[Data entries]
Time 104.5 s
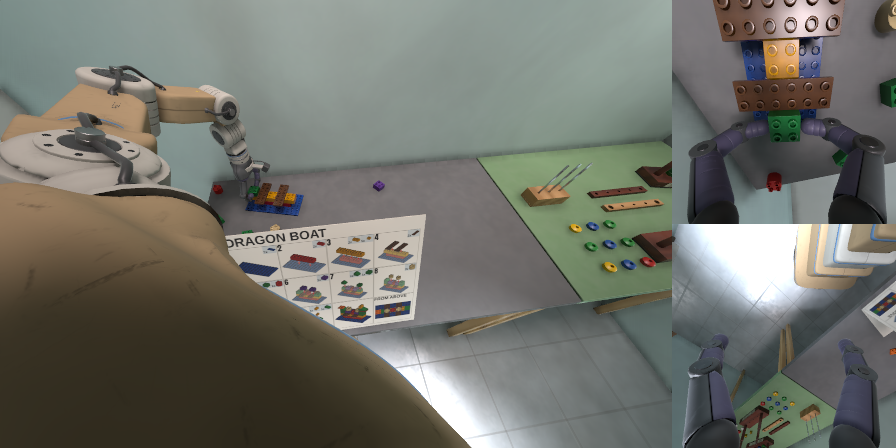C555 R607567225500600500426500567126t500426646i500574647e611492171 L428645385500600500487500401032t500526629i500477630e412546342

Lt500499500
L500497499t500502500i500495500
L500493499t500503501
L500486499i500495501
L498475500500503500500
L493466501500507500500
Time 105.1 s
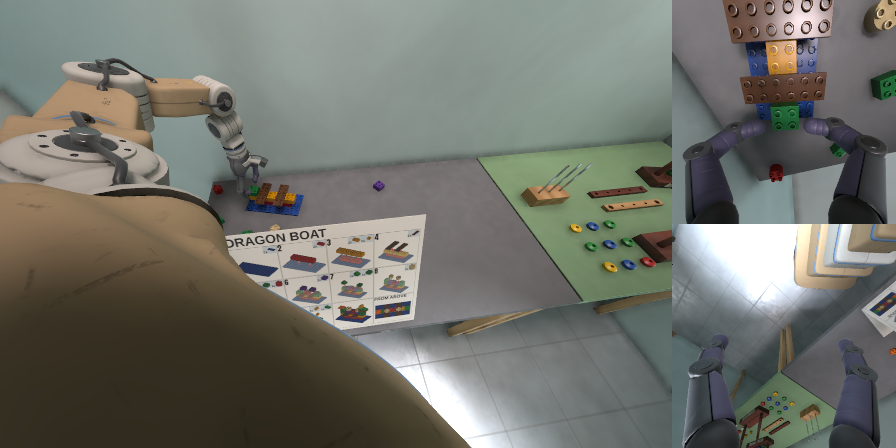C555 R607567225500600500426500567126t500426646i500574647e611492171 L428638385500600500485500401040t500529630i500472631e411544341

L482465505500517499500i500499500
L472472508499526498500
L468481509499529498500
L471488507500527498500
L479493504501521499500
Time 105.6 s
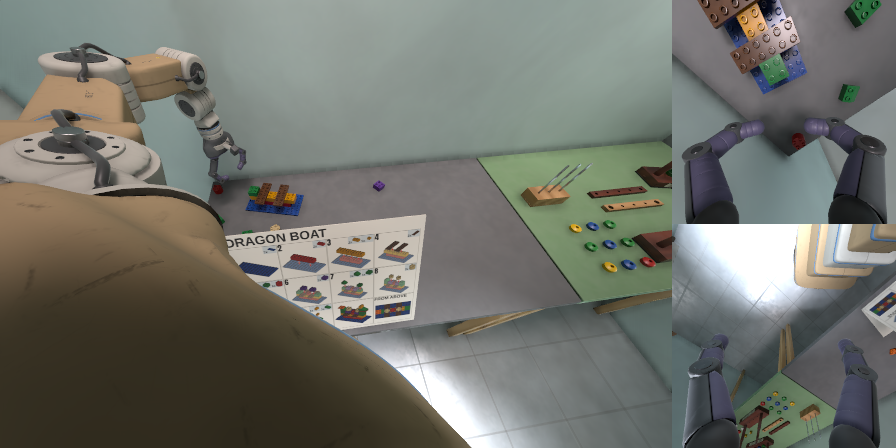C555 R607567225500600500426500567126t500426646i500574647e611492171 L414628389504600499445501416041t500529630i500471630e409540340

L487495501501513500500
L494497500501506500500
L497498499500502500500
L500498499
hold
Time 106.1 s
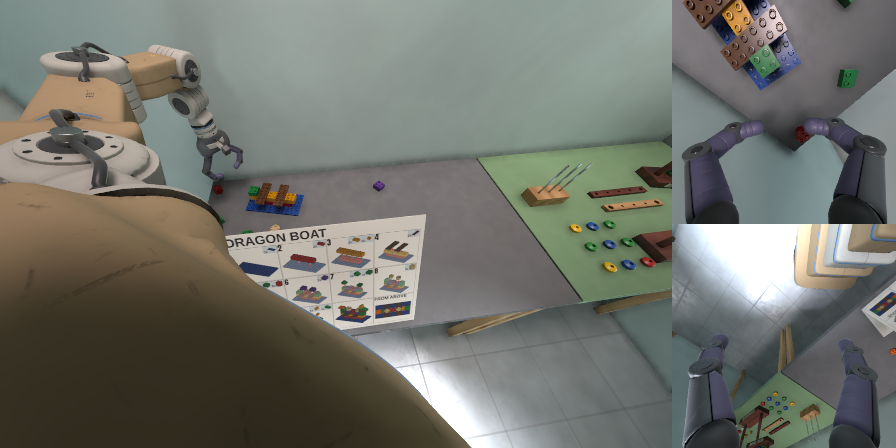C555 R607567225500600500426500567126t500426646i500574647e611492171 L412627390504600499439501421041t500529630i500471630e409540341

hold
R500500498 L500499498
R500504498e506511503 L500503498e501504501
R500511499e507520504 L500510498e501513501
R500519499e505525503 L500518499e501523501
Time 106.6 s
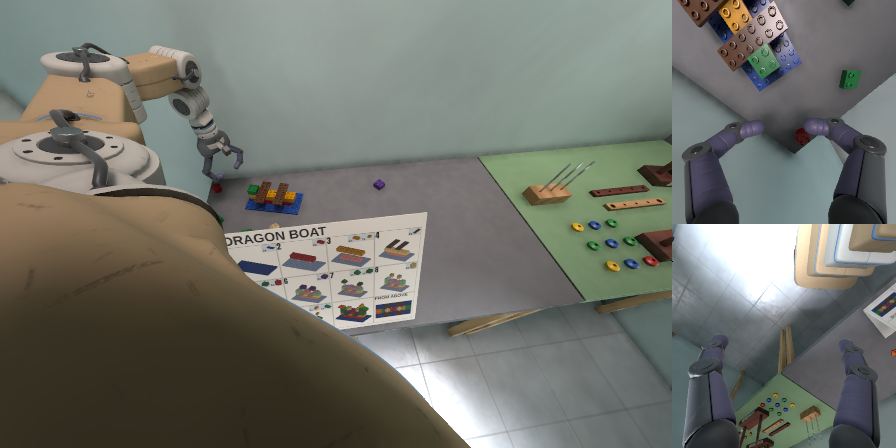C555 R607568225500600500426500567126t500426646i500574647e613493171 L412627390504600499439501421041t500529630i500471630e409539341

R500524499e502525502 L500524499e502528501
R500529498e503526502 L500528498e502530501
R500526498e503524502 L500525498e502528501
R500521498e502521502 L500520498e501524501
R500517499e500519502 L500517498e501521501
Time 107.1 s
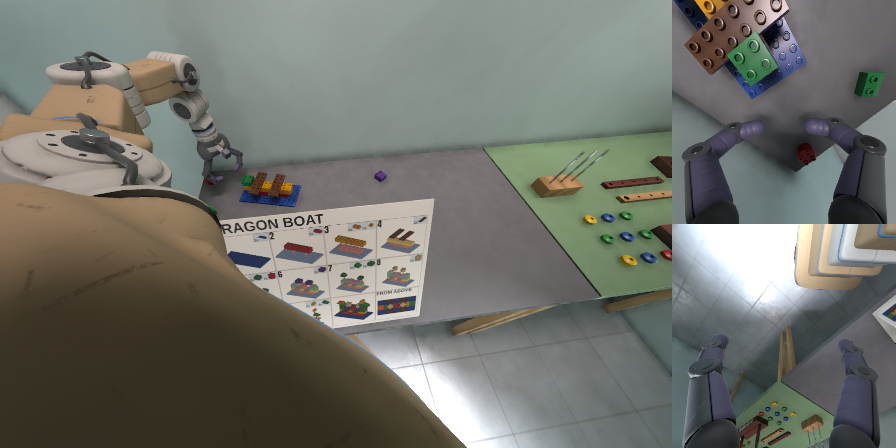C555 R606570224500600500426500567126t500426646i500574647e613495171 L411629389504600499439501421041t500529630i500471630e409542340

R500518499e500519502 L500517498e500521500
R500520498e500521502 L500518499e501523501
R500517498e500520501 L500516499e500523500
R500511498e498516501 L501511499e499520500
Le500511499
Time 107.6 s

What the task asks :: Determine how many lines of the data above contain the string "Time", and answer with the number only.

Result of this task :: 7